Monday, September 3, 2012

Romans vs. Germans, Part I - 40mm Flats


Introducing a nice old-fashioned set of flats, Kämpfe aus der Römerzeit, by Heinrichsen.  Originally issued in 1882, the set was re-cast in limited numbers in the 1990's.  Recently, I was fortunate to obtain them at a very reasonable price from a collector in New York.

The designs are obviously a product of their times, reflecting what people in the latter 1800's knew about antiquity, probably drawing from contemporary illustrations as well as Roman sculpture and reliefs such as Trajan's Column.  But what they lack in historical accuracy, they make up for with appealing animation and high quality engraving.  The set has 45 pieces altogether although not all of them contain figures, being scenic items in the form of small stands with vegetation and the debris of battle as well as a few casualties.  A characteristic of the Heinrichsen style were figures grouped together on one casting and this set contains some fine examples.

These are the first I've finished, painted in acrylics as usual.

From a wargaming standpoint, there isn't too much that can be done with these on their own, but it makes for a most enjoyable painting interlude.  However, I do have some ideas about augmenting them with 35-40mm Romans from a couple other sources, continuing in the flat and semi-flat style.


  1. Those are lovely!

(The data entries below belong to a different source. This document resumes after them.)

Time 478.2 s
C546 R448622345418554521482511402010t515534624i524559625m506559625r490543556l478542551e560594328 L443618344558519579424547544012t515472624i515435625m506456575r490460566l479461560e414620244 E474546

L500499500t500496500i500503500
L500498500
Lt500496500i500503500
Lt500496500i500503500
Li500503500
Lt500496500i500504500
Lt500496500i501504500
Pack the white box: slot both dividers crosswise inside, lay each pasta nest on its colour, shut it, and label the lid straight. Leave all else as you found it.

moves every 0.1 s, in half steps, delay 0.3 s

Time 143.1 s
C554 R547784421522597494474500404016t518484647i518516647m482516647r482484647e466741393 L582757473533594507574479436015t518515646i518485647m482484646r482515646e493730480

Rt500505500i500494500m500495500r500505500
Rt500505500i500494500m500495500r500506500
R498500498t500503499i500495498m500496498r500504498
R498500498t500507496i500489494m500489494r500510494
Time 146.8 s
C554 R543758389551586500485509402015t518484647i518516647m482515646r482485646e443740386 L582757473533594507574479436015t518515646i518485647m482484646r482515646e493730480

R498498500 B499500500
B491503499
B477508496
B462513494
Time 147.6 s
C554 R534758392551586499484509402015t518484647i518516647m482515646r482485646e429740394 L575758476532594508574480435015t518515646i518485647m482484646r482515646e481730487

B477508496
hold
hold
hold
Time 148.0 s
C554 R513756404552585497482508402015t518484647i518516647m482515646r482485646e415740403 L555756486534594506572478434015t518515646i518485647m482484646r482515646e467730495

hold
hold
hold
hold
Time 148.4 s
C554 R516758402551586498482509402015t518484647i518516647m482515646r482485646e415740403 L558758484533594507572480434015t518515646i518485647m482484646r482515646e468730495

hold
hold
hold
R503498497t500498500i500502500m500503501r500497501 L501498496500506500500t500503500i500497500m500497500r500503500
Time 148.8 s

Bags of character, beautiful painting. Simon

  2. Steve, they are simply smashing! I am quite impressed with the consistancy in direction of light on your highlighting. I often tend to get excited and lose focus as I go along.


  3. Excellent workmanship! I love how you captured the light and shadows. They could be part of a skirmish melee if you were so inclined ... Jeff

  4. Wow! I love these and love the painting!

    Actually, there is not that much wrong with the historical accuracy for that very short time period.

  5. Many thanks, gentlemen !

    Yes, the Romans probably aren't so bad at all although some of the details could be nitpicked. I think the Germans are on the fanciful side as you usually see them portrayed wearing trousers and shirts. But they are properly fearsome.


  6. Very nicely done indeed! A real inspiration.